Эти три месяца в Москве, с сентября по декабрь 1948 года, окажутся одним из самых таинственных периодов его биографии. Здесь же случился у него кратковременный роман – молодость брала свое. Избранницу звали Валентиной. Она жила на Арбате, неподалеку от их бывшей квартиры. Ей было двадцать пять. У нее было много кавалеров, но стихов не посвящал никто (она вспоминала, что Булат уже умел играть на гитаре и пел ей песни). Одно стихотворение она помнила всю жизнь:
Сердце свое,
как в заброшенном доме окно,
Запер наглухо,
вот уже нету близко…
И пошел за тобой,
потому что мне суждено,
Мне суждено по свету
тебя разыскивать.
Годы идут,
годы все же бредут,
Верю, верю:
если не в этот вечер,
Тысяча лет пройдет —
все равно найду,
Где-нибудь, на какой-нибудь
улице встречу…
Эта ранняя вещь не печаталась, и сам Окуджава ее забыл накрепко (история была короткая, дальше поцелуев и провожаний дело не пошло). Когда знаменитая телеведущая Валентина Леонтьева в середине девяностых позвала его на свой юбилейный вечер, он был потрясен: «Сколько же лет?!» В 1948-м она как раз заканчивала школу-студию МХАТ и вскоре уехала по распределению в Тамбовский драматический театр.

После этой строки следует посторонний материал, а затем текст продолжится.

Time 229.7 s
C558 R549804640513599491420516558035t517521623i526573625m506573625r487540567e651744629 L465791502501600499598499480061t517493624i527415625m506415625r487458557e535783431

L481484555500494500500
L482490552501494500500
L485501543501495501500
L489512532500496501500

С этим коротким московским отпуском связана и другая история – о ней Окуджава рассказал единственный раз, все в том же интервью «Огоньку», с едкой насмешкой: «На фронте я вспомнил одну свою знакомую. Я был влюблен в нее задолго до войны. Познакомились мы случайно. Вместе ходили на каток. У нее был телефон, я иногда ей звонил. Она надо мной посмеивалась, но терпела. А я понять не мог. говорил какие-то жалкие слова, пока не выскакивал из комнаты мой сосед по коммунальной квартире и не начинал орать: „Перестань унижаться!“ И я перестал унижаться. И тогда она стала мне звонить.
– Как ее звали?
– Катя. На фронте я вспомнил ее и полюбил снова. Причем с такой окопной страстью, что папиросой выжег на руке ее инициал (обнажив до локтя левую руку, демонстрирует белый шрам на коже – в форме буквы "К"). Кончилась война. Я вернулся в Москву и вдруг почувствовал, что просто обязан ее увидеть. Доехал до ее дома. Вошел во дворик. Там увидел какую-то толстую непричесанную бабу. Баба развешивала белье. Рядом вертелся ребенок. «Катя?» – спросил я. «Да», – она обернулась. «А я Булат…» Она долго вглядывалась в меня, припоминая. Вроде вспомнила. Я был ей безразличен. Она мне тоже. Я ушел и понял, что в любви никогда нельзя возвращаться к былому. Это был урок на всю жизнь».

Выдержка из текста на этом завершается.